Unterdessen gerät Israels Regierung noch von anderer Seite unter Druck. Die Groß-Israel-Protagonisten in der Knesset drohen nach wie vor damit, die Regierung zu Fall zu bringen, sollte sie auch nur einen Quadratzentimeter Land preisgeben. Und die Siedlerorganisationen haben eine Öffentlichkeitskampagne mit großen Anzeigen gestartet, um zu erklären, warum ihre Sicherheit gefährdet ist, sollte die Regierung 13 Prozent des Westjordanlandes preisgeben. Andererseits haben führende Repräsentanten der Arbeitspartei wie Schimon Peres oder Ra'anan Cohen erklärt, Netanjahu unterstützen zu wollen, wenn er einen 13prozentigen Rückzug in der Knesset zur Abstimmung stellt. Doch ist die Arbeitspartei wie immer in solchen existentiellen Fragen gespalten. Die Partei des „Dritten Weges“ und auch Yisrael Ba' Aliya, die russische Einwanderungspartei, fordern inzwischen nachdrücklich eine Regierung der „nationalen Einheit“, um den Rückzug abzusichern und einen Konflikt mit den USA zu vermeiden. Doch ihre Drohung, die Regierungskoalition bei einer gegenteiligen Entscheidung zu verlassen, mag in Israel niemand mehr ernst nehmen. Zu oft hat sich diese Ankündigung inzwischen als leere Drohung erwiesen.
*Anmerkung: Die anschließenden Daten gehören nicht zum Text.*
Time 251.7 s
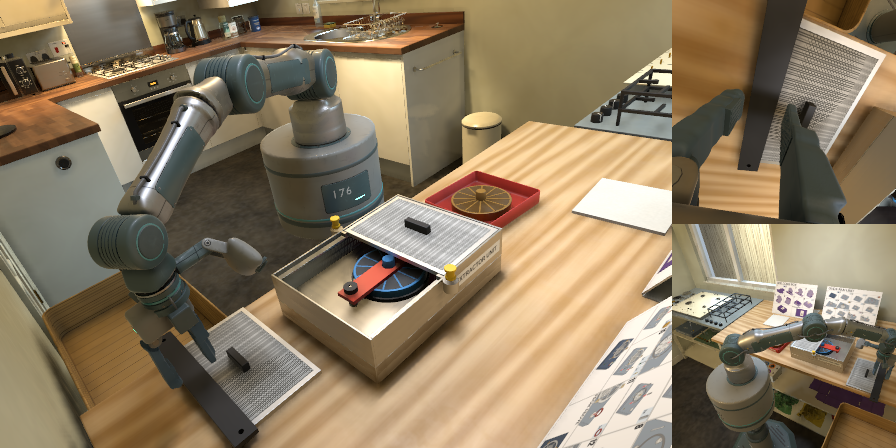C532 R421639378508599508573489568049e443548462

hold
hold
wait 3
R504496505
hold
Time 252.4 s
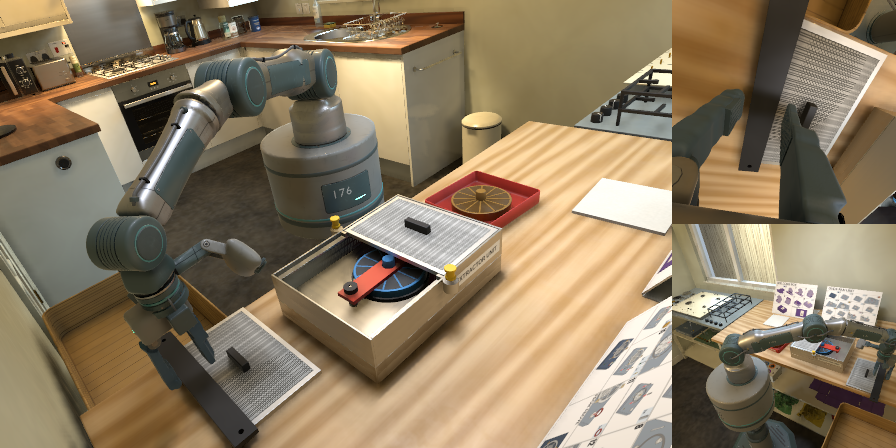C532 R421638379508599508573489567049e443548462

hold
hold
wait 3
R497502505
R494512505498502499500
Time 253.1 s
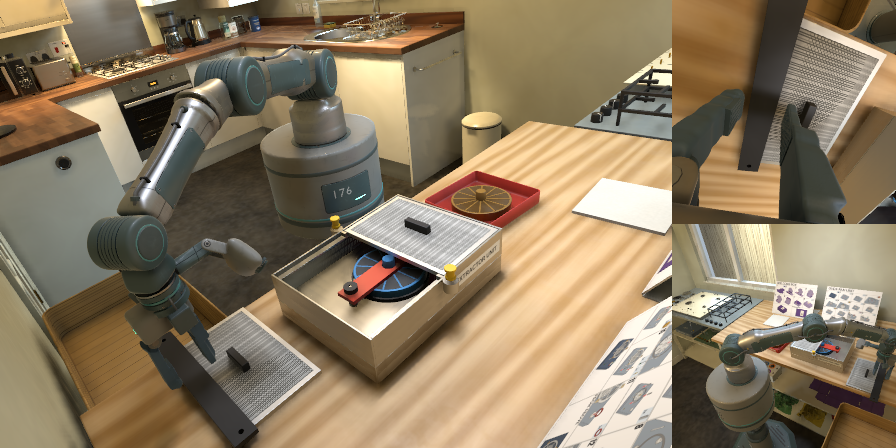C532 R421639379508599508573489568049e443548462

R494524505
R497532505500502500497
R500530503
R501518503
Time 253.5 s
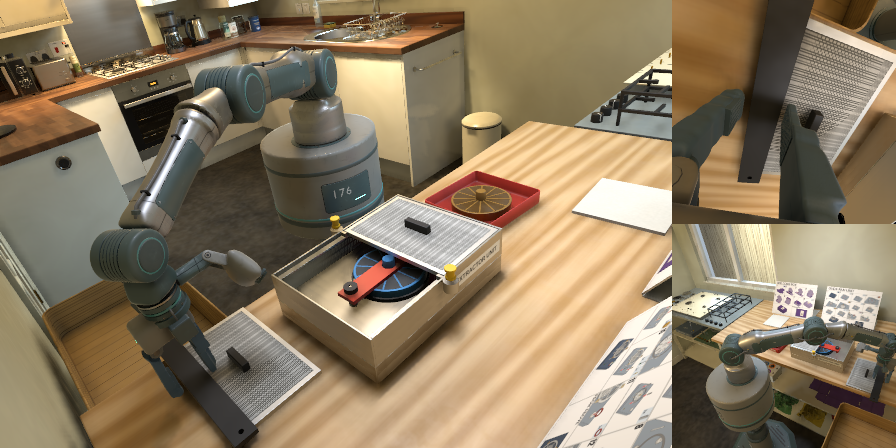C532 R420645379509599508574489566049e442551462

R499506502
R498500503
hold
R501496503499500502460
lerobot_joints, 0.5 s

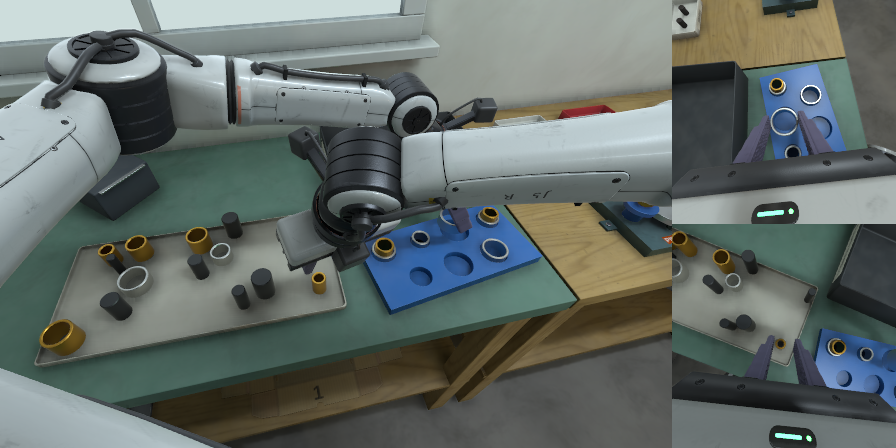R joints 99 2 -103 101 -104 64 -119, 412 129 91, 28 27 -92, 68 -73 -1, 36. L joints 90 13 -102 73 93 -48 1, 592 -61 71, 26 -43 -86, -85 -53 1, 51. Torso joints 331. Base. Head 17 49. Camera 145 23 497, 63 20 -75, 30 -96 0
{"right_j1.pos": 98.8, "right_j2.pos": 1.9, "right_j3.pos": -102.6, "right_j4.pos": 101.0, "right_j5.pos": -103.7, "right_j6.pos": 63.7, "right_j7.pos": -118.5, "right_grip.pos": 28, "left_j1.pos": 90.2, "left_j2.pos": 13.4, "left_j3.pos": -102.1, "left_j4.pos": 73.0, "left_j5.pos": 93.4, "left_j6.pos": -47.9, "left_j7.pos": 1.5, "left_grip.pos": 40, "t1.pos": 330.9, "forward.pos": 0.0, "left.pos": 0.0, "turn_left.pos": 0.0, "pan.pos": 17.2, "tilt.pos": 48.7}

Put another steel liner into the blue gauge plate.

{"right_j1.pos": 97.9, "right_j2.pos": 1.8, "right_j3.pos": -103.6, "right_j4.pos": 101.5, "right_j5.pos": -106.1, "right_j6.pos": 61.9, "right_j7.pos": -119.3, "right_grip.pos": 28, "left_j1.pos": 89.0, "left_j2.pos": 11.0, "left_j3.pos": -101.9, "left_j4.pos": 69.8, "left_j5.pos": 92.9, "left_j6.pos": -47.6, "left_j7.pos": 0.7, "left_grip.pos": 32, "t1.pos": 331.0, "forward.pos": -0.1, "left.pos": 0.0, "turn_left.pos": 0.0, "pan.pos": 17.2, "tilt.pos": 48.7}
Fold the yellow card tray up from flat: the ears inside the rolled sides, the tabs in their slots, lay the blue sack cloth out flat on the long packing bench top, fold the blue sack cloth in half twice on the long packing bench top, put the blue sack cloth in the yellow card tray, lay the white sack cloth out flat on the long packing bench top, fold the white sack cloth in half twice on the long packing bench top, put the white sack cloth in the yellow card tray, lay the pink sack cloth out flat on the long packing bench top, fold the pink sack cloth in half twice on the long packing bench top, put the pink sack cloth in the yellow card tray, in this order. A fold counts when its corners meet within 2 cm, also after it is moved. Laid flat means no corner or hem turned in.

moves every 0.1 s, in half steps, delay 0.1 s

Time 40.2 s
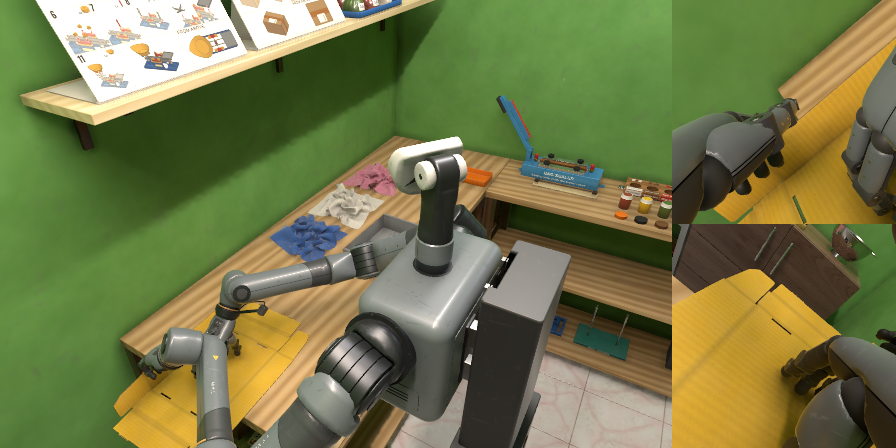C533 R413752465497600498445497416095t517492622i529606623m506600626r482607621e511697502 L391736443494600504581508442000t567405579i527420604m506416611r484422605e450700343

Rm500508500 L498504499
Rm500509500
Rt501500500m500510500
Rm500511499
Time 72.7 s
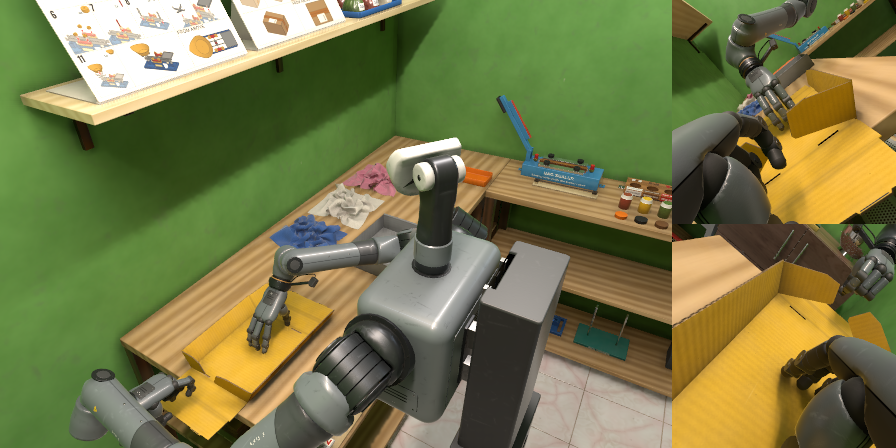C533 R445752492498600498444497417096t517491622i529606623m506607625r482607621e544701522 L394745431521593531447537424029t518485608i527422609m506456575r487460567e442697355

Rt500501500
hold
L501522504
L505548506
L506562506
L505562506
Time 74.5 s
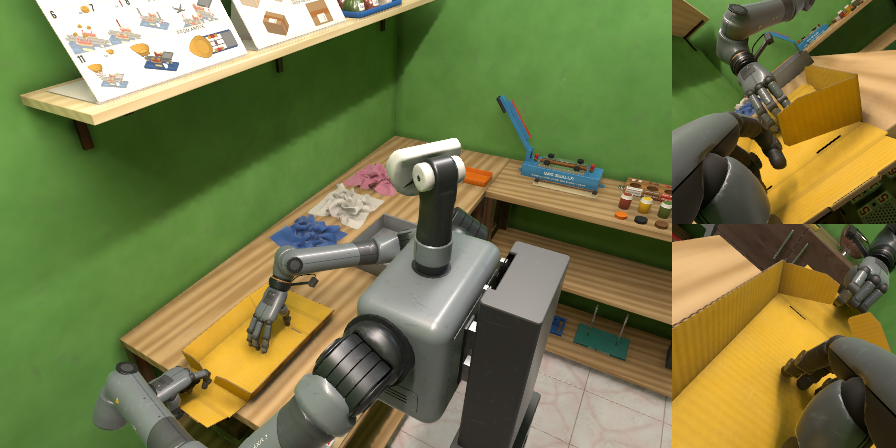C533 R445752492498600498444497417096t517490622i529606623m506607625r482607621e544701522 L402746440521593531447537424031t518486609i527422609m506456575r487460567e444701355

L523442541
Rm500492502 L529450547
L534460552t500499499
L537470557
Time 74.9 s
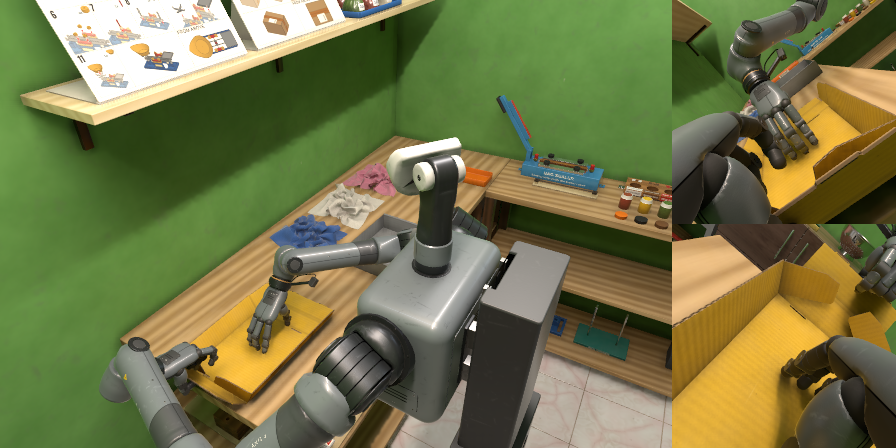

Selbst wenn er in seinem Kabinett keine Mehrheit für einen 13prozentigen Rückzug findet, weiß Netanjahu, daß die Mehrheit der Knesset ihm Rückendeckung geben wird. Von daher dürfte er in der kommenden Woche den US- Vorschlag mitsamt den israelischen Modifikationen im Kabinett einbringen und entweder dort oder aber in der Knesset auch tatsächlich durchsetzen. Bislang hat Netanjahu so getan, als könnte er dem US-amerikanischen Druck standhalten. Doch inzwischen spricht vieles dafür, daß er im Interesse Israels zum Nachgeben bereit ist. Aber gesichert ist dies nicht. Und es macht zumindest derzeit Netanjahus Stärke aus, daß niemand ihm in die Karten schauen kann. Böse Überraschungen sind deshalb keineswegs ausgeschlossen. Internationale Medienereignisse haben Israel in der Vergangenheit noch immer die Gelegenheit geboten, die wildesten Operationen durchzuführen. Und am Mittwoch beginnt bekanntlich die Fußballweltmeisterschaft in Frankreich. Viele Wetten sind möglich.